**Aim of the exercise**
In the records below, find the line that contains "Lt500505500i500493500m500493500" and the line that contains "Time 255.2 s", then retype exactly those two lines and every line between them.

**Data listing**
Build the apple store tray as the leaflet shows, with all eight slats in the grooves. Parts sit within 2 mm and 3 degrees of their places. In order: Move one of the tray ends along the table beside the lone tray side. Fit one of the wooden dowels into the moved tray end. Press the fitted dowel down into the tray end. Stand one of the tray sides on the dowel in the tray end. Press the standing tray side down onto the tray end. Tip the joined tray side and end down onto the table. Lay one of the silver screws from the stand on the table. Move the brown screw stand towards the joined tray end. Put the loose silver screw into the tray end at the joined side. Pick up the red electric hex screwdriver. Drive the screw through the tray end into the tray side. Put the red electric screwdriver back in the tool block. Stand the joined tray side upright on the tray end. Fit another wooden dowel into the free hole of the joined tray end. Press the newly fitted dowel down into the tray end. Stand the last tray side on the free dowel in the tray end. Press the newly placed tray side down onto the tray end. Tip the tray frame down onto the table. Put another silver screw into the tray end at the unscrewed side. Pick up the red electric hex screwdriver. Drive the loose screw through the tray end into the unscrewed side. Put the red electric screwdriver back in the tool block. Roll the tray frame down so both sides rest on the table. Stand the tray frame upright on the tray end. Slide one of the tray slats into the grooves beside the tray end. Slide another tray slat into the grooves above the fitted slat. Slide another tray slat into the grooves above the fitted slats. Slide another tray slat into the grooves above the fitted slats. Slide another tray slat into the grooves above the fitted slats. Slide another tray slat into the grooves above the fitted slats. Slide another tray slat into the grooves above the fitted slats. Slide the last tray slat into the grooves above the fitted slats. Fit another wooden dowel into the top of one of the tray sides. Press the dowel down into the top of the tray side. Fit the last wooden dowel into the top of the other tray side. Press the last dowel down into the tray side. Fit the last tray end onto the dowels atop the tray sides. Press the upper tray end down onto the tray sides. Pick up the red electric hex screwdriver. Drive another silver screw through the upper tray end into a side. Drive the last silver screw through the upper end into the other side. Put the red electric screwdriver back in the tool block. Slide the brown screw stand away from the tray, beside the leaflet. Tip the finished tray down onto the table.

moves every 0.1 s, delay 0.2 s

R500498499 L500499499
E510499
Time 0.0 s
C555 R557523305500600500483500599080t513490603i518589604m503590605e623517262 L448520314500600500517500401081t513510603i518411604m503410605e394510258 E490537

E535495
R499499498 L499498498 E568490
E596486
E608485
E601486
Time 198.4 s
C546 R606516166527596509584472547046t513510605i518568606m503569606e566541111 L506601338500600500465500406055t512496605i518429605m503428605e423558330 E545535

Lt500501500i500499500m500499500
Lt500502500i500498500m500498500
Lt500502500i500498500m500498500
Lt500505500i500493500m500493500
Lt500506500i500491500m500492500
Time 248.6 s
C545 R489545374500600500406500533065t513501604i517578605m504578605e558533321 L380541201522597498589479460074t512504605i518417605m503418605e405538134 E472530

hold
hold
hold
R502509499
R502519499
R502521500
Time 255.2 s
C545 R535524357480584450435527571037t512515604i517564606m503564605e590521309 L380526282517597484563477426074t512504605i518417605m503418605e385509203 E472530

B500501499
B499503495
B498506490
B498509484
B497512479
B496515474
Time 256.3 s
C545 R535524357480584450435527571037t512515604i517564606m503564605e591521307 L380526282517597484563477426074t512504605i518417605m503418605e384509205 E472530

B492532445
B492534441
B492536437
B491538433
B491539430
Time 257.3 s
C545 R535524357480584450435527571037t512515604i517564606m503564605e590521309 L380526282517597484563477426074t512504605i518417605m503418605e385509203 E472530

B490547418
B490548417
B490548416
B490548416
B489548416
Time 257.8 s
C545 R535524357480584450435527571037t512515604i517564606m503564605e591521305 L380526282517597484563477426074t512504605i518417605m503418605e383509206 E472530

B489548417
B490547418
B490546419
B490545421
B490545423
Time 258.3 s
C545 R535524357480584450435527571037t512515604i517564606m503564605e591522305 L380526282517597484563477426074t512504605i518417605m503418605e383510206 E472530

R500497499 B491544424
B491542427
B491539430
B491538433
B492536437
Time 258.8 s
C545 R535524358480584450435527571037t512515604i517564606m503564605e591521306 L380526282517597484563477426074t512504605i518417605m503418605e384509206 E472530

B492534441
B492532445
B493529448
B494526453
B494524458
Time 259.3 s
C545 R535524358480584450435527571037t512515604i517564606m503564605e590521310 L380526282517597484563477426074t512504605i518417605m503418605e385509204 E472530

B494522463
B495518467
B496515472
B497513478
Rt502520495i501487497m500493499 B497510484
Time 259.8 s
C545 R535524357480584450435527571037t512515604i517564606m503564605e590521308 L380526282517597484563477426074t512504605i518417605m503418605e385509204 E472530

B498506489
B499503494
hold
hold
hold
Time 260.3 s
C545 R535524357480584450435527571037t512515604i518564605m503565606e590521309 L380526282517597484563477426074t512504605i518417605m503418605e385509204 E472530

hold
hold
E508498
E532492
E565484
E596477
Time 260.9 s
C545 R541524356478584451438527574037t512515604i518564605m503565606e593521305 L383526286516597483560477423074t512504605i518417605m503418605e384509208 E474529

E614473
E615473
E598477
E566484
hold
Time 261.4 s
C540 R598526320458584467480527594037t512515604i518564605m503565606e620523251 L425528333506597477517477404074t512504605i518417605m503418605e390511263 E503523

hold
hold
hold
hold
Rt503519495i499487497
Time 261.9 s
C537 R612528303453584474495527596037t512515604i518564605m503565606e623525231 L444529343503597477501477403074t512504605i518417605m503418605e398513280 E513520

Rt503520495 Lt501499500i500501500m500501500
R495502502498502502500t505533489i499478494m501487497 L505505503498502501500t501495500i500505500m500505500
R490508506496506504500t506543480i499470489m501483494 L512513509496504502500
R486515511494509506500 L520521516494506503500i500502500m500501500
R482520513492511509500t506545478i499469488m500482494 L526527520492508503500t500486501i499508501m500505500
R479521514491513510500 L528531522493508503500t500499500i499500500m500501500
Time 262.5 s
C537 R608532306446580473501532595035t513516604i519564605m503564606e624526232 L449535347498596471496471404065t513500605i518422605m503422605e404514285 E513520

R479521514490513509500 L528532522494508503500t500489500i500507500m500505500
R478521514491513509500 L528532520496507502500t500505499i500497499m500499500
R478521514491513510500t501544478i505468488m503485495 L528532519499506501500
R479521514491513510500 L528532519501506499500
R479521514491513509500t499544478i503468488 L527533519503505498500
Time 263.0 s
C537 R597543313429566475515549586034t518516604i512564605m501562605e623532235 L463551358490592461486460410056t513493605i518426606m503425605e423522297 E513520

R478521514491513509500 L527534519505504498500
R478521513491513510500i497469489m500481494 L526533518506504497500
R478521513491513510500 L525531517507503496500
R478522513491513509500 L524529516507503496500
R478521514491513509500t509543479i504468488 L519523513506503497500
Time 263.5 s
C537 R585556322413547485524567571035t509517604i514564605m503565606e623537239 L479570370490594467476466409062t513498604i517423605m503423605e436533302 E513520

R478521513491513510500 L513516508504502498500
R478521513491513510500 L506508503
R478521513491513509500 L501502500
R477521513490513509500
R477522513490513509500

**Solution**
Lt500505500i500493500m500493500
Lt500506500i500491500m500492500
Time 248.6 s
C545 R489545374500600500406500533065t513501604i517578605m504578605e558533321 L380541201522597498589479460074t512504605i518417605m503418605e405538134 E472530

hold
hold
hold
R502509499
R502519499
R502521500
Time 255.2 s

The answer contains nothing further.